No descarto que yo sea el que equivoca los conceptos -es decir, que esté conceptualmente equivocado-, pero no es primordial, primigenio, primerizo ni apremiante. Lo apremiante son las ganas que tiene la gente normal de no sentirse normal. Lo primordial es la urgencia de los primerizos de no parecerlo. Lo verdaderamente importante, más allá de las palabras, es el deseo de distanciarse de la masa a base de remedios artificiales que no hacen sino convertir al presuntamente distanciado en el eslabón más visible de la masa. A quién se le ocurre. Yo a veces mataría por la normalidad, y qué hay más normal que eso.

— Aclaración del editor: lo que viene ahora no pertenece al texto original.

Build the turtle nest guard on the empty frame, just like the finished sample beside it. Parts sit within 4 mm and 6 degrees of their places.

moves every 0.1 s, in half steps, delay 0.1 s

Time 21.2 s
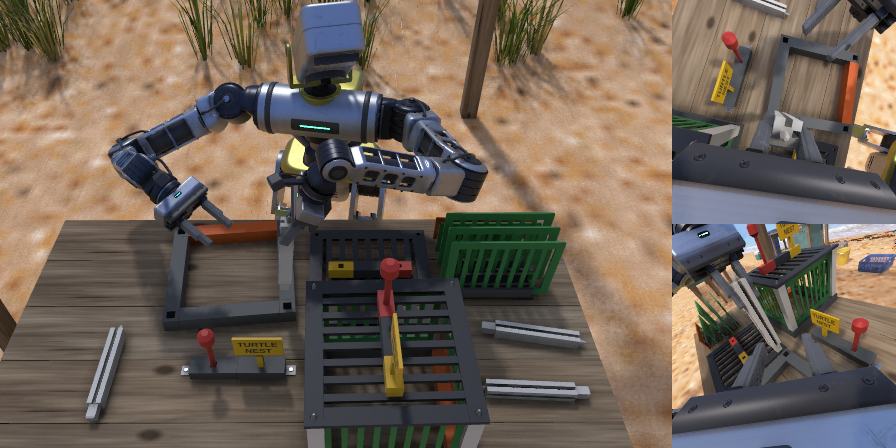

Ya te lo he contado en algún poema de esos que no publico porque ya no escribo nada que merezca la pena leer. La tienda que hay en Colegio Catalino lleva ya más de dos meses "cerrada por enfermedad", y aunque no sé qué habrá pasado, temo que el dueño -o la dueña- esté muy enfermo, o quién sabe si muerto, y qué pena dan esas cosas, aunque siquiera supiese de qué negocio se trataba. Ya ves, iré y pegaré un cartel debajo del cartel blanco y arrugado que anuncia la enfermedad, y le desearé que se mejore pronto.

¿Has visto cómo se apilan las hojas?